一只小白鸽说:“今天早饭我吃了面包和牛奶,又是幸福的一天。”
如果这就是幸福的话,白小纯比他们幸福多了。幸福有很多种,圣经中说过,神明创造了万物,万物则是创造着神明更不知道的东西。
文明的传承,离不开万物的存在。
一只大白鸽说:“你看,又是那个小女孩,她已经来了一个星期了,每天早上的这个时候她都会来,祈祷神明保佑她。你说她是不是傻?如果真的有神明存在的话,那她早就不会来了。”
不对,这个小女孩其实并不傻,白小纯是很清楚的,他知道小女孩为什么天天来教堂。
这里只是个普通的教堂,比起其他的宗教,比起那些大城市,这里再普通不过了。
小女孩之所以天天来教堂祈祷,不是因为她真正的信奉神明,而是因为她相信这样做,在命运之中一定安排着什么。
不做点什么,总会过不去的对吧?
白小纯就是这样的,他天天无聊的待在教堂内,看人来人往,将眼前所能记录的都记录。可能这样做并没有太大的意义,但如果你仔细去想,不这样做,你还能无聊的去干些什么呢?
教堂很干净,不染一丝灰尘,教堂内的陈设很简明,都是白小纯一一打理的。每一张椅子都认真擦拭过,每一处地板都认真慢慢清扫过。这是他慢节奏的生活,如此有有条不紊。
“神明大人啊,希望您能保佑我的儿子这几日平安。”
“神明啊,如果你真的存在的话,我该信仰你的,真理之言,请您指出一条明亮的道路来给我,它在何方?”
白小纯静静听着他们说的话,他也想为美好世界献上祝福。他认为这个世界很美好,可是他不是神,他能做的事情很有限的。不过,有一些人许的愿望,他也是帮忙实现了的。比方说,一个小孩子饿了好几天了,他会送他几块面包,又或者,某个小女孩想买一件小礼物送给她的朋友,他会给她一个银币,还有就是……

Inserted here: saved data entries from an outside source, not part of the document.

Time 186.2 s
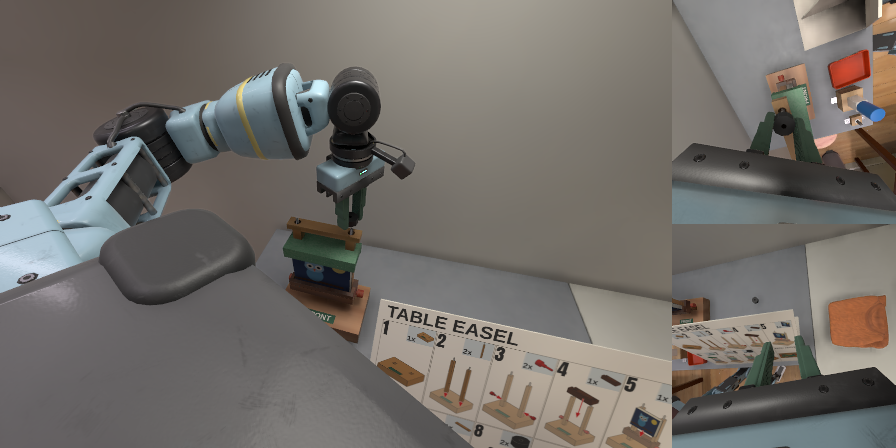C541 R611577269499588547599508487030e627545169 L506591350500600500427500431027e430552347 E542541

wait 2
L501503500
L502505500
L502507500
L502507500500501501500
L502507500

这一天,白小纯在白天没有变成一只白鸽,因为教堂该大扫除一次了。他现先在教堂外的草地上躺了一会儿,阳光正明媚,春风和煦,这种时光正应该享受。
他穿着一身很不起眼的衣服,破破烂烂的很难看,不知道的人还以为他是个乞丐,知道的人才晓得他这是要干什么。
然而,正当白小纯准备要打扫卫生的时候,他走在阁楼上,手里头提了一个水桶。可是一只乌鸦从窗台飞了进来,没错,那是一只黑色的乌鸦。
黑色的乌鸦飞了进来,竟然化成了一名少女。
那是一名黑发的少女,长长的黑发,漆黑的眼眸。
“你好。”白小纯愣了愣,但还是对这名少女打了招呼。
“……”
这名少女很无语,这人莫不是傻了吧?知道自己是灵妖,寻常人都会大叫一声妖怪,不是想赶人走,就是害怕的逃窜。这家伙还打招呼,脑子坏掉了,或者缺了根筋。
白小纯看着这名少女,好像差不多和他一样大,继续问:“我叫白小纯,你叫什么名字啊?”
“……”
应该能确认了,这家伙真的傻了。
白小纯仔细的看着这名少女,依旧是继续:“那个,你是不是受伤了?”
这下,黑发少女没有无语了,这个家伙应该不是缺了一根筋那么简单,可能有两根。的确,黑发少女受了伤,不然怎么可能会这么仓皇失措。
放下手里的水桶,白小纯去自己的房间里拿药。很快,他又出现在了这名少女面前,手里面提了一个小药箱。
“你哪里受伤了?”
黑发少女没有答话,她的眼神有一些冷,不像白小纯单纯到笨拙。她的眼睛好像会说话,似乎在说,你自己不会看吗?
要说好心人,世上就没有能比得过白小纯的了。白小纯说第二,没人敢说第一。
“是肩膀吗?”
废话。
“那你能自己动一下吗?看是不是真的受伤了。”
我能动我早动了。
“应该就是这儿了。”
废话,你说的完全是废话。这都流血了,那么红,就算我穿的衣服再黑,你的眼睛也不瞎啊。
“你别动,忍着点。”
这句话终于像个人话了,等等,这个家伙要干什么?
白小纯很熟练,直接把少女的上衣给解了开来,她身上很快就只剩下一件单薄的短袖内衣。
“啊!”
黑发少女只能大叫一声,然后想甩他一巴掌,之后再骂一声流氓。
可是,大嘴巴子没有赏给他,他先是来了一句话:“原来你会说话啊。”
“……”
神啊,今天倒什么霉了?怎么会遇见一个这样的二货?什么叫原来你会说话?叫一声就能代表会说话吗?好吧好吧,我原本就会说话。
白小纯是边说话边动手上药的,都说了,他干这一行,老熟练了。先是消毒水,然后再是止血,之后上一点能让伤口快速愈合草药,最后是拿纱布包扎一下。这一顿操作,怎一个快字了得!
“好了。”
当然好了,我又不是像你那样眼瞎,我自己会看。
白小纯拿上小医箱,然后提上他的水桶,就不管黑发少女了。这……就完了?对,完了。再者,还能干啥?再把黑发少女抱上床去让她好生休息一下,得了吧,白小纯还要打扫卫生。他觉得他刚才自己当医生已经尽职尽责了,而且他没有病床。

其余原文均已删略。